Boba Fett — Badass or Loser?

Pop Culture

Before there was The Mandalorian, there was Boba Fett — the original bounty hunter with a sleek helmet, rocket pack, and boots that jangled like the spurs of an Old West gunfighter. A debate has raged for decades: Does he live up to his fearsome, intimidating visage? Or was the character actually an overhyped galactic failure?

It’s an argument among Star Wars fans that’s almost as intense and enduring as “did Han shoot first?” Fett was a striking presence in The Empire Strikes Back, stalking the Millennium Falcon and helping Darth Vader trap Han Solo in carbonite. But then the bounty hunter died awkwardly in Return of the Jedi after Solo blindly knocked him into the maw of a slimy desert monster.

The Mandalorian, which fashioned its title hero after Fett’s armor and strong-silent-type demeanor, may be weighing into the discussion — and reshaping it — when season two debuts later this year.

The first suggestion that Fett may make an appearance on the Disney+ show came midway through the first season, when Pedro Pascal’s title character makes a trip to the desert world of Tatooine (where Fett met his untimely end). They look similar, and they come from the same tribe of masked warriors that give the show its name. But otherwise, Pascal’s bounty hunter and Fett don’t know each other.
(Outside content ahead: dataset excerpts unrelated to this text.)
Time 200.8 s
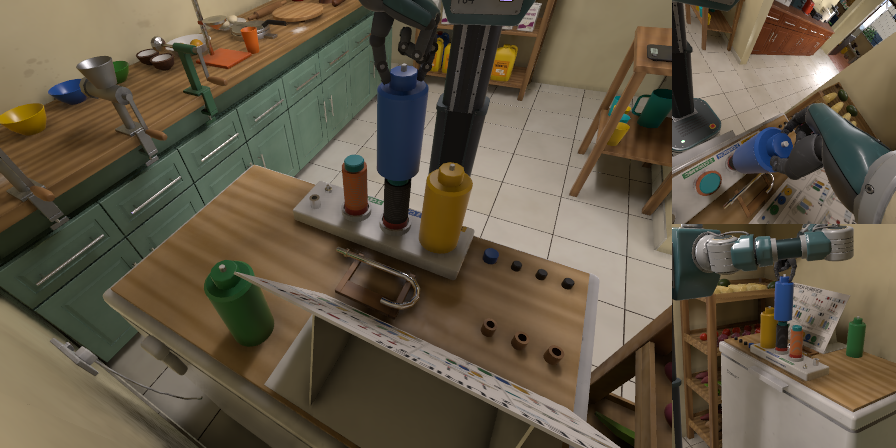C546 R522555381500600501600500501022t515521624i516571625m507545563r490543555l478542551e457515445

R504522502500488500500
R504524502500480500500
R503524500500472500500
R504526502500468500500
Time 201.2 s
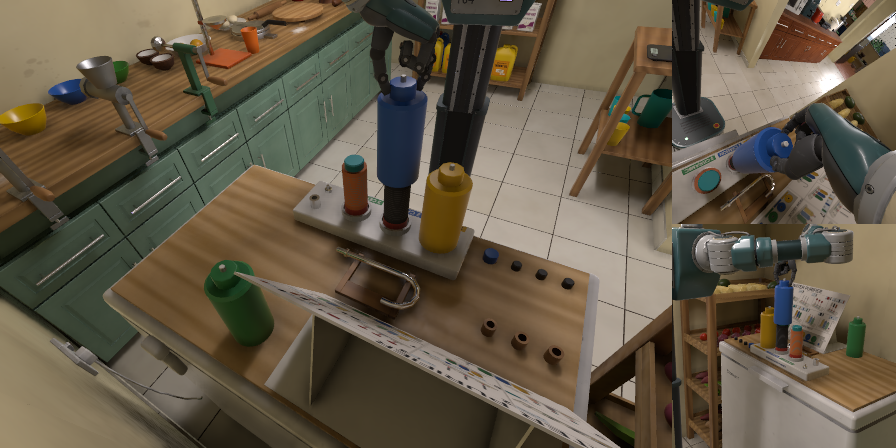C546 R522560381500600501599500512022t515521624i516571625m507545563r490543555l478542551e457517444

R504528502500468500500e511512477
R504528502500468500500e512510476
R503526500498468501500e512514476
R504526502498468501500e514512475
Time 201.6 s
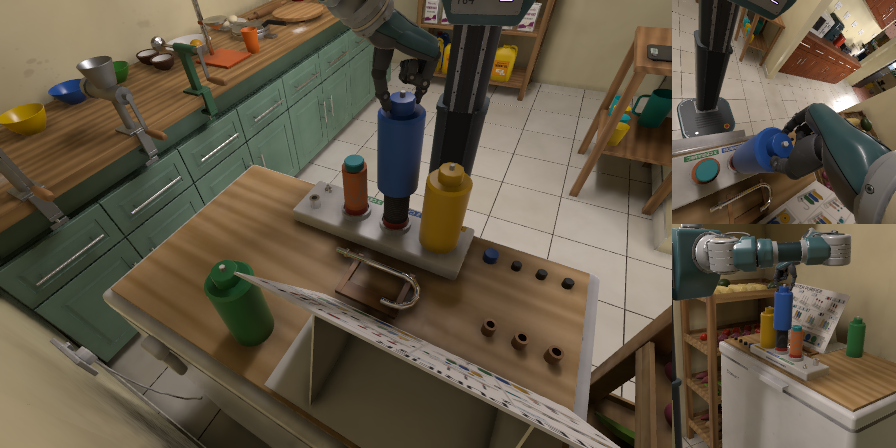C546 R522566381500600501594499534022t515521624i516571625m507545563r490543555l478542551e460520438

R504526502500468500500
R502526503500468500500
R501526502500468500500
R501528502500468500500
Then, at the end of the episode, viewers saw a shadowy figure approach the fallen form of Ming Na‘s assassin, Fennec Shand. We never saw who it was, but the person’s boots jangled with the same sound Fett’s made in the original Star Wars trilogy—heavily implying that the character might be making a comeback. For years, expanded storytelling in the Star Wars universe has theorized that Fett escaped digestion in the Sarlacc pit, but it has never been confirmed one way or the other.
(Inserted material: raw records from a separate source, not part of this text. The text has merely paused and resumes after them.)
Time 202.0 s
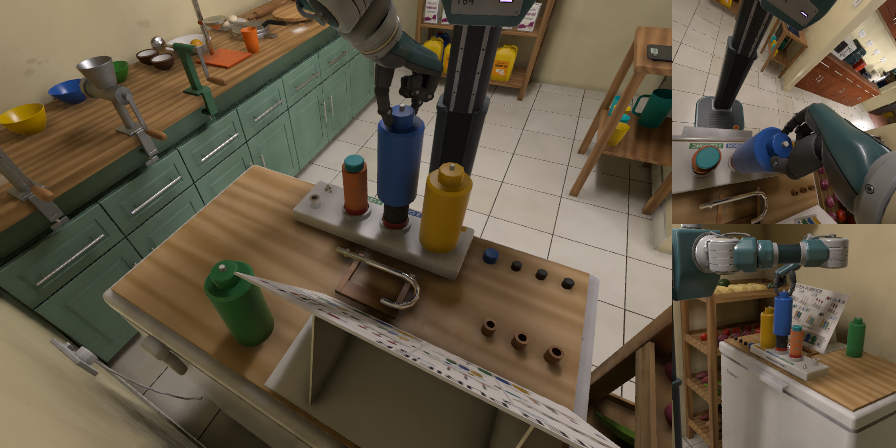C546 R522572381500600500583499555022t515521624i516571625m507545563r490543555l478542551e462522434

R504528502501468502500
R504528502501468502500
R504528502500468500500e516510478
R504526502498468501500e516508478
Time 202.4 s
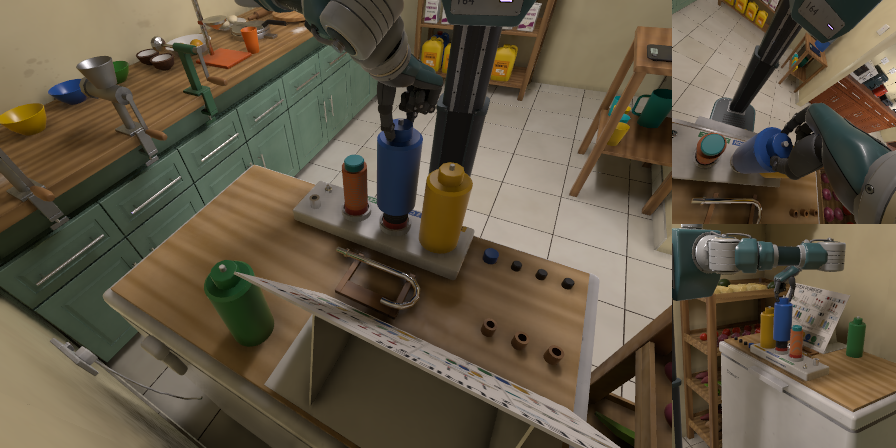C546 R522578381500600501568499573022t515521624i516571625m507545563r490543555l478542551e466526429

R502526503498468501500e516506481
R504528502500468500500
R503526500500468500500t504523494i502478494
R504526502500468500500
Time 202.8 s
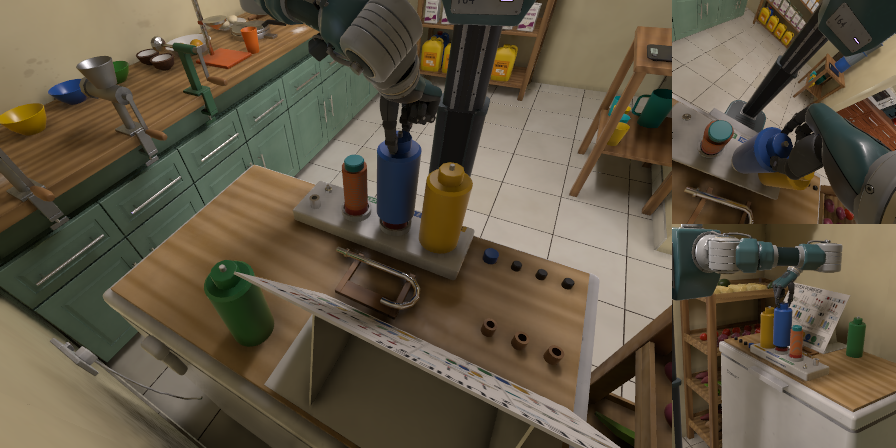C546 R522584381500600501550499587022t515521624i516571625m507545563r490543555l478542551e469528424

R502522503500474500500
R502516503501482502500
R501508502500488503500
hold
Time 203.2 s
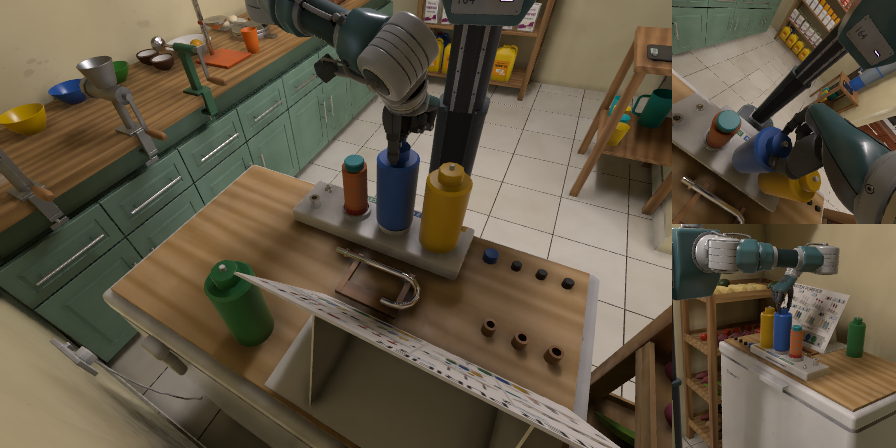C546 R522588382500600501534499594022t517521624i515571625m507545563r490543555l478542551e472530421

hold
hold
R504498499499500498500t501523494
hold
Now comes word via The Hollywood Reporter that season two of The Mandalorian will mark the return of Fett, to be played by Temuera Morrison, who played Fett’s father, Jango, in the 2002 prequel Attack of the Clones. Jango Fett was such a powerful soldier that he served as the raw material for an army of clones, but he kept one clone to raise as his own: Boba (played in the movie by Daniel Logan.)
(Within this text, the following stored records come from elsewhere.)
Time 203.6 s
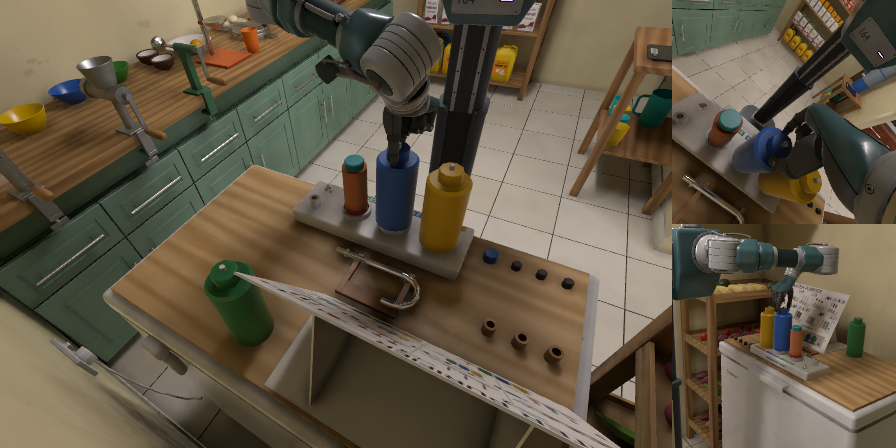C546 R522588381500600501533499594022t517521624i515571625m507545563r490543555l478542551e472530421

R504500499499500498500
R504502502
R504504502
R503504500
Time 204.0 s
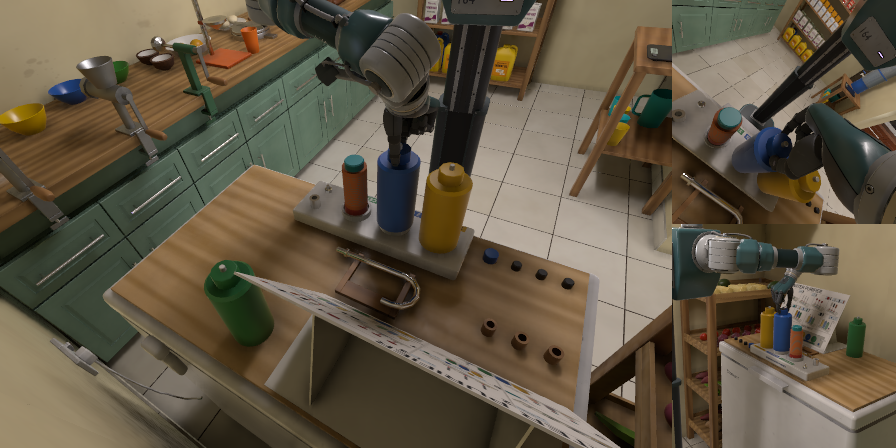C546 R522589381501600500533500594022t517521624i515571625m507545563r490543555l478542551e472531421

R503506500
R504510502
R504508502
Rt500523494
British actor Jeremy Bulloch, now 75, played the character in the original Star Wars trilogy, but those films never showed him without his mask. If we saw Boba without the helmet, he would obviously look exactly like his late father.

Lucasfilm did not respond to requests for confirmation about the Hollywood Reporter story, and it’s possible Morrison could even be coming back to the Star Wars universe to play a different character. (He was cloned many times over, after all.)

But if he is bringing back the original bounty hunter, it would show that Fett was a survivor, and maybe a better warrior than his laughable and clumsy “death” suggested. We’ll see when the second season premieres in October.